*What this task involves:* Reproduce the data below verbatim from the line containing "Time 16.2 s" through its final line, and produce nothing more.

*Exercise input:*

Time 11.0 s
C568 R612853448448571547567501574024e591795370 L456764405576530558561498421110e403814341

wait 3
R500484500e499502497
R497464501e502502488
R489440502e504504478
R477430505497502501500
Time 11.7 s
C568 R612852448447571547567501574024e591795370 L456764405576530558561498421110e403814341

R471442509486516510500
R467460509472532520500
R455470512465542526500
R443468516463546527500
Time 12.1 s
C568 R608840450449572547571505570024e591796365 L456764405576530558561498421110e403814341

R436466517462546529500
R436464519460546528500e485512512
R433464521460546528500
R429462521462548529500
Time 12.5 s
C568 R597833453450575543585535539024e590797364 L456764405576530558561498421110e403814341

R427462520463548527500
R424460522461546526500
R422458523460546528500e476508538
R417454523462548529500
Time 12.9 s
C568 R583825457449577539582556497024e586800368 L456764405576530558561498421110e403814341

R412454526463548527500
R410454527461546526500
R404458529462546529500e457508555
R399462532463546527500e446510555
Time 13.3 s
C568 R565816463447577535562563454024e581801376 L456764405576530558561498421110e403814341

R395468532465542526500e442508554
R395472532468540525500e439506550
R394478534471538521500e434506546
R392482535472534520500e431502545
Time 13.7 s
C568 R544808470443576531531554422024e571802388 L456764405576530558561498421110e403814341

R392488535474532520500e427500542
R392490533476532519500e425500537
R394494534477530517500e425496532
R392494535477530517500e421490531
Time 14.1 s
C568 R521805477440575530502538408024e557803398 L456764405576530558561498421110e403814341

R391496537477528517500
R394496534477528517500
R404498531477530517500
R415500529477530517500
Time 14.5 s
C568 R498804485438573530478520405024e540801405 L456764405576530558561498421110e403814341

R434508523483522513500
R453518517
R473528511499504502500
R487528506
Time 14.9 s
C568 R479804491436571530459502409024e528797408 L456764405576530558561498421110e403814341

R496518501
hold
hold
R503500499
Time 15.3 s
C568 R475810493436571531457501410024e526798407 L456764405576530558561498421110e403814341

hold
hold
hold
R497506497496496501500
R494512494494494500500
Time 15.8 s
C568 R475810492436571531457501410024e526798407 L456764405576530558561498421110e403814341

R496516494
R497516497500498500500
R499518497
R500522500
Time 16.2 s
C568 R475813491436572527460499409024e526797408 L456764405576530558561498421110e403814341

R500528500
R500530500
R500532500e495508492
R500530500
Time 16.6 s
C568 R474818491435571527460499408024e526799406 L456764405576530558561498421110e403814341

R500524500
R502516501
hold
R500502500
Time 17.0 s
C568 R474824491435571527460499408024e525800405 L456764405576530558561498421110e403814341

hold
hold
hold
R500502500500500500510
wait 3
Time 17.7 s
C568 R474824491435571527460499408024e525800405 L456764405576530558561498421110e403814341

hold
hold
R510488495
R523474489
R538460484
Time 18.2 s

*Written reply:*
Time 16.2 s
C568 R475813491436572527460499409024e526797408 L456764405576530558561498421110e403814341

R500528500
R500530500
R500532500e495508492
R500530500
Time 16.6 s
C568 R474818491435571527460499408024e526799406 L456764405576530558561498421110e403814341

R500524500
R502516501
hold
R500502500
Time 17.0 s
C568 R474824491435571527460499408024e525800405 L456764405576530558561498421110e403814341

hold
hold
hold
R500502500500500500510
wait 3
Time 17.7 s
C568 R474824491435571527460499408024e525800405 L456764405576530558561498421110e403814341

hold
hold
R510488495
R523474489
R538460484
Time 18.2 s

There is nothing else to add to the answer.